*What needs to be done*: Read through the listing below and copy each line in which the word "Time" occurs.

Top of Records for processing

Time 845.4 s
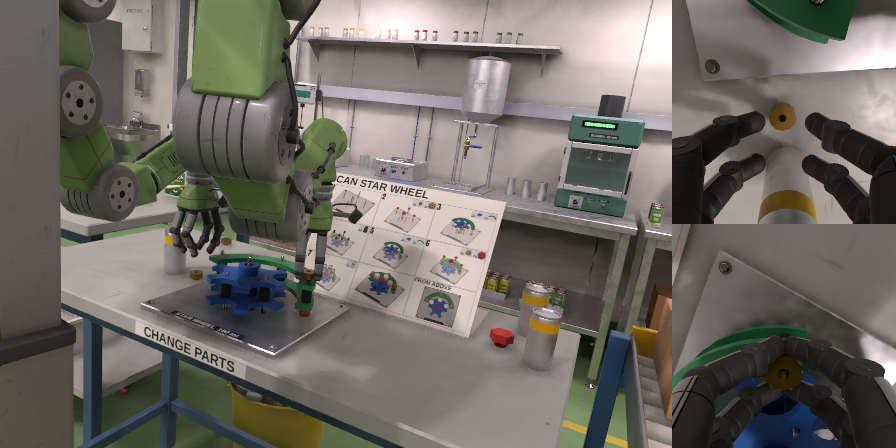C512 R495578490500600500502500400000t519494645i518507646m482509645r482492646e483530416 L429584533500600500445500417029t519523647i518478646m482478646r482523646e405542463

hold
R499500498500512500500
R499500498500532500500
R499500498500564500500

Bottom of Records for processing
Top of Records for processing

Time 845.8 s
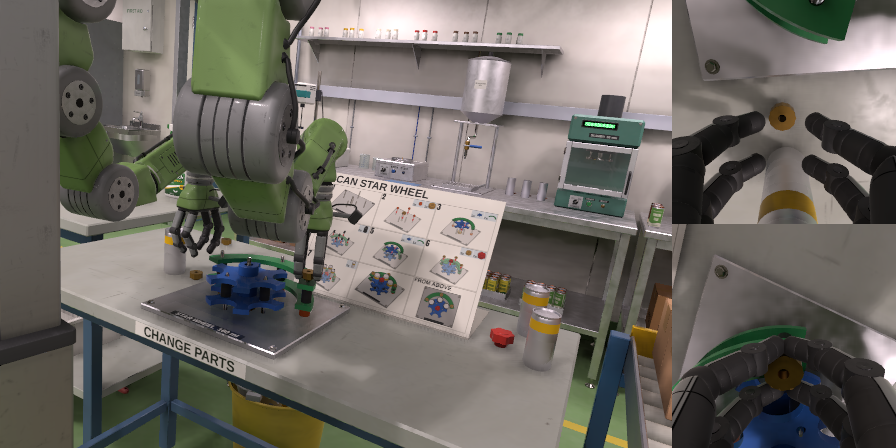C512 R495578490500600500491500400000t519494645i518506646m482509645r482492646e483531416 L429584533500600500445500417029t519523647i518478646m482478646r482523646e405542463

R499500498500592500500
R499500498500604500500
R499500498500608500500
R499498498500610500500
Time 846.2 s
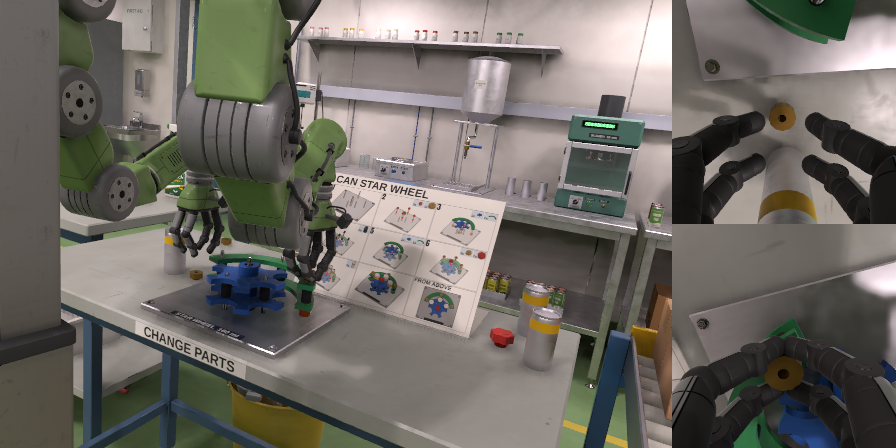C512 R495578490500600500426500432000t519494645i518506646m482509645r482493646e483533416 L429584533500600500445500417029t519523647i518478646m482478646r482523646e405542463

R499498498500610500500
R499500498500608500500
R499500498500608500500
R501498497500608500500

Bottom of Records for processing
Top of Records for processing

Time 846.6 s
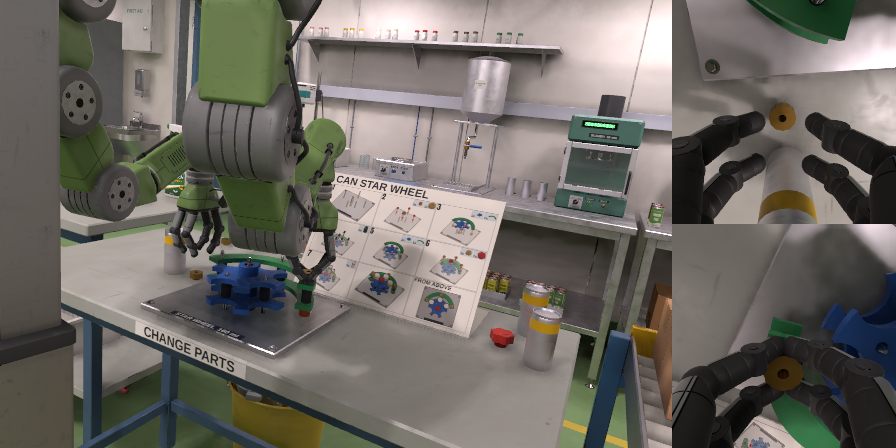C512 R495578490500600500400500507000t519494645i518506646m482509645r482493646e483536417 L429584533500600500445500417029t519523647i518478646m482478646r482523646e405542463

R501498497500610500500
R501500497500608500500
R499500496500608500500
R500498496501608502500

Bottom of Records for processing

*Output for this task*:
Time 845.4 s
Time 845.8 s
Time 846.2 s
Time 846.6 s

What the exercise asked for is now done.